Before getting into it, keep in mind that extrajudicial murder is not the Saudi way. Saudis who run afoul of the king traditionally were thrown in jail to rot. As for royals, instead of a cell it was a gilded cage, minus internet and phone. It may be tempting to write off Khashoggi’s murder as the inexplicable, one-off lethal whim of Saudi Arabia’s inexperienced, impetuous and out-of-touch Crown Prince Muhammad bin Salman, shortened these days to MbS. But that would overlook the brawl raging behind the Saudi curtain.

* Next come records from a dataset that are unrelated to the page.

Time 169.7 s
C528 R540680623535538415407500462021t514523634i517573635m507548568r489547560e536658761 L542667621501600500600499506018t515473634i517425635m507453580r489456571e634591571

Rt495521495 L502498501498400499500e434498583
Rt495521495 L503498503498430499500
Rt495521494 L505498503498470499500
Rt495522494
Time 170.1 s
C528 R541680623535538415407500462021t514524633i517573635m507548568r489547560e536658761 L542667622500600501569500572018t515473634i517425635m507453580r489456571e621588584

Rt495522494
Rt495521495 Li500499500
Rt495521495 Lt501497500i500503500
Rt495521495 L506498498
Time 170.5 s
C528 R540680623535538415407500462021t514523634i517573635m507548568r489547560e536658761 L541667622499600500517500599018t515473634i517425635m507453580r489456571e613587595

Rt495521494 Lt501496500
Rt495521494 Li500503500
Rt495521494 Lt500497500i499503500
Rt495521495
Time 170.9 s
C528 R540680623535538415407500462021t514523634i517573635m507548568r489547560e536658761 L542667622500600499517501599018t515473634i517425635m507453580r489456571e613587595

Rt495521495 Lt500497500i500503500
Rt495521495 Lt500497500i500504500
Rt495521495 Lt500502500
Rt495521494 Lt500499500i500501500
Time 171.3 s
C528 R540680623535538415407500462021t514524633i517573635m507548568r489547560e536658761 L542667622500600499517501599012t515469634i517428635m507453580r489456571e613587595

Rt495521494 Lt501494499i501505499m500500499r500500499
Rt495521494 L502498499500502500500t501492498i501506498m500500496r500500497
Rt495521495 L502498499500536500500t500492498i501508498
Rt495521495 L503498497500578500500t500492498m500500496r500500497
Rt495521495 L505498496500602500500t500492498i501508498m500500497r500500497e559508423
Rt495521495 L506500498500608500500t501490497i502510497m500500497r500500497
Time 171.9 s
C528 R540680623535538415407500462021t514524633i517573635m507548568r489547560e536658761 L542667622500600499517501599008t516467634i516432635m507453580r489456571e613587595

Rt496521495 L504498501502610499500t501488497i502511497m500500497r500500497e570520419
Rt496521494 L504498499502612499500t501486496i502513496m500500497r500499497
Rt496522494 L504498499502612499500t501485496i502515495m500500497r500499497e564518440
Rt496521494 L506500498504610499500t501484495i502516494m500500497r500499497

Secretary of Defense James Mattis, for one, appears to be worried about it. Recently in Bahrain he said in a speech that Khashoggi’s murder has the potential to destabilize the Middle East. Although he wouldn’t come out and say it in so many words, I’d imagine he’s got to be wondering whether the Saudi kingdom itself is teetering on the abyss. Even without Khashoggi’s murder, a morbidly suspicious 33-year-old dictator who possesses the power to torch the world’s economy by shutting off the oil tap is not a comforting thought for anyone, to include bien pensant Saudi apologists.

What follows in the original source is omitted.